Part I: Mixture model, Monte Carlo estimation

The distribution of wind speeds in a city follows a mixture of log-normal distributions. If we denote the wind speed (in miles per hour) by \(X\), this means that \[ \log X \sim \operatorname{N}(m_K, s_K^2) , \] where the index \(K\) is random with \[ \mathbb{P}(K = 1) = 0.1 \qquad \mathbb{P}(K = 2) = 0.4 \qquad \mathbb{P}(K = 3) = 0.5 , \] and the means and standard deviations are given by \[ \mathbf{m} = \begin{pmatrix} 2.1 \\ 1.6 \\ -0.5 \end{pmatrix} \qquad \mathbf{s} = \begin{pmatrix} 0.55 \\ 0.7 \\ 0.6 \end{pmatrix} . \]

These can be read into R as follows:

weights <- c(0.1,  0.4,  0.5)
meanlog <- c(2.1,  1.6, -0.5)
sdlog   <- c(0.55, 0.7,  0.6)

The density of the log-normal distribution with parameters \(m \in \mathbb{R}\) and \(s > 0\) is \[ f(x) = \frac{1}{x \sqrt{2 \pi s^2}} \exp\left(-\frac{(\log x - m)^2}{2s^2}\right) \] for all \(x \geq 0\). This function is available in R as dlnorm().

The PDF of the mixture distribution for wind speed can be produced with the following function:

dwind <- function(x, weight, meanlog, sdlog) {
  mixtures <- length(weight)
  pdf <- 0
  for(k in 1:mixtures) {
    pdf <- pdf + weight[k] * dlnorm(x, meanlog[k], sdlog[k])
  }
  return(pdf)
}

# Example
dwind(c(0.1, 0.7, 2.6), weights, meanlog, sdlog)
## [1] 0.03645785 0.46812551 0.06733350

Samples from the wind speed distribution can be generated with the following function:

rwind <- function(n, weights, meanlog, sdlog) {
    mixtures <- length(weights)
    k <- sample(mixtures, n, replace = TRUE, prob = weights)
    rlnorm(n, meanlog[k], sdlog[k])
}

# Example
rwind(5, weights, meanlog, sdlog)
## [1] 5.4708217 3.5207015 6.4939263 0.6224686 0.7901488

We are interested in the probability that the wind speed exceeds 40 miles per hour.

Use basic Monte Carlo estimation to estimate the probability that the wind speed exceeds 40 miles per hour.

Determine the root mean squared error of your estimator.

We now aim to find a more efficient estimator for the probability.

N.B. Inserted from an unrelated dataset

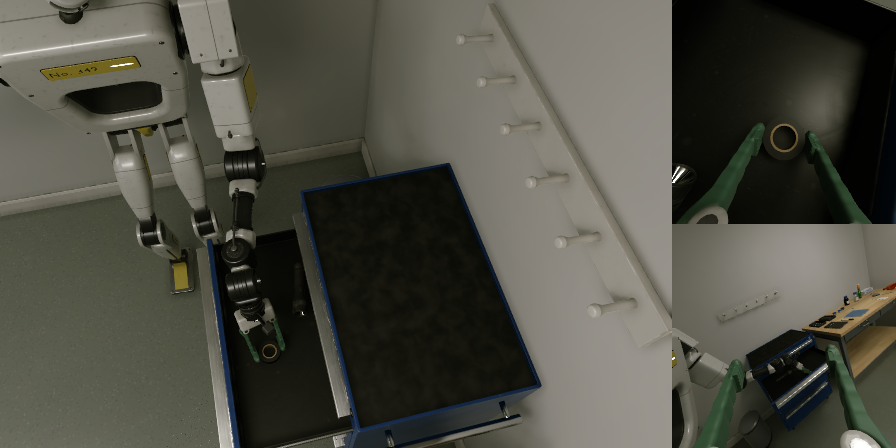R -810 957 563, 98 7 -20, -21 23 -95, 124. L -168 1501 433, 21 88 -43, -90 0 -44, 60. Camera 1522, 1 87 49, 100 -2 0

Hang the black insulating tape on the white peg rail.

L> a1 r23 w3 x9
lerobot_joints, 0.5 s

Use importance sampling to estimate the probability that the wind speed is larger than 40 miles per hour. Explain the choices you make in designing your estimator.

Compare the root-mean-square error of your estimator with the previous one.

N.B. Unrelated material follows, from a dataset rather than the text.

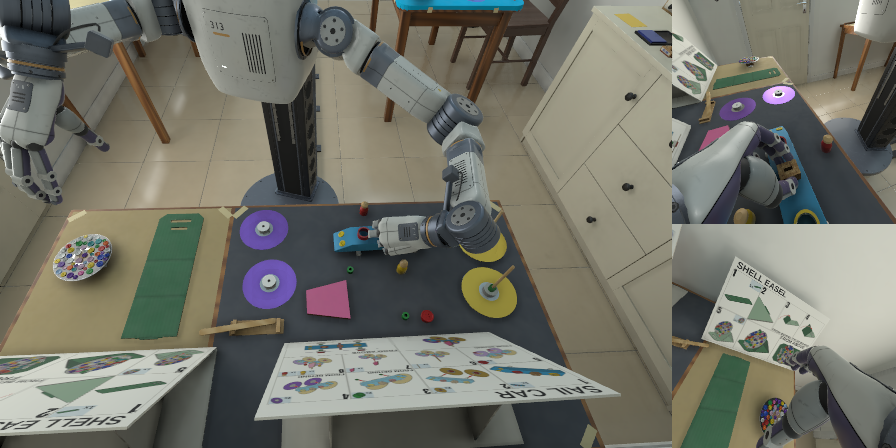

Part II: Simpler model, Bayesian inference

For simplicity, we now adopt a less complex model, where we assume that the wind speed follows a single log-normal distribution with parameters \(m\) and \(s\), so \(\log X \sim \operatorname{N}(m, s^2)\). Further, we assume that \(m = 0\) is known and \(s\) is unknown. We take a prior distribution that \(s \sim \operatorname{Exp}(1)\) is exponentially distributed with rate 1.

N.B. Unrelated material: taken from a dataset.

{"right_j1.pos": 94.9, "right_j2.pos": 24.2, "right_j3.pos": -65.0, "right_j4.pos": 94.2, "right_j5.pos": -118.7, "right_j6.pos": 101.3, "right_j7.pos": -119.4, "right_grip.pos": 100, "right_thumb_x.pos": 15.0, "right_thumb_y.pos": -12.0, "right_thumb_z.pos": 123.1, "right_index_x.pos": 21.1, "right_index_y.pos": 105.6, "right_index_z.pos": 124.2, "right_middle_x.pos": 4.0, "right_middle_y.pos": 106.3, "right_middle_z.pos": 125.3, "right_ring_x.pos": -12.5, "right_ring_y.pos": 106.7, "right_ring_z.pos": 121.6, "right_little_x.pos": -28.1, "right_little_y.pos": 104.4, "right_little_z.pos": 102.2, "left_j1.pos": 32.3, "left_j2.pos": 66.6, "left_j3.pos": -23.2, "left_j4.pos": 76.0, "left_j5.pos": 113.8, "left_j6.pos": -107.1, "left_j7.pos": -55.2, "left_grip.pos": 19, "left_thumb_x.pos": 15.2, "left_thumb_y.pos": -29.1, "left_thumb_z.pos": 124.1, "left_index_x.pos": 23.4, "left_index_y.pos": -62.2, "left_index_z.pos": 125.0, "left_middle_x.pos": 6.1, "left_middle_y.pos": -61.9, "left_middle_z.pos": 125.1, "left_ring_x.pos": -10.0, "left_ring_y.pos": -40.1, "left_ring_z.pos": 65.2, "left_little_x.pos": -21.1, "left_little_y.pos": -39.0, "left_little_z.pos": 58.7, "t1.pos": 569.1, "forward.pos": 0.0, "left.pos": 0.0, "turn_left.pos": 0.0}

On five different days, we have observed the wind speeds \[ x_1 = 0.50 \quad x_2 = 1.67 \quad x_3 = 2.22 \quad x_4 = 0.22 \quad x_5 = 4.36 . \] Using this data we want to learn about the unknown value \(s\).

From Bayes’ theorem we know that the posterior distribution of \(s\) given the data \(\mathbf{x} = (x_1, \dots, x_5)\) has density \[ \pi(s \mid \mathbf{x}) \propto \pi(s) \prod_{i=1}^5 f(x_i \mid s) , \] where the prior distribution \(\pi = \pi(s)\) is the density of the \(\operatorname{Exp}(1)\) distribution and the likelihood \(f(x_i \mid s)\) is the density of the log-normal distribution with parameters \(m = 0\) and \(s\). (The constant of proportionality is difficult to calculate.)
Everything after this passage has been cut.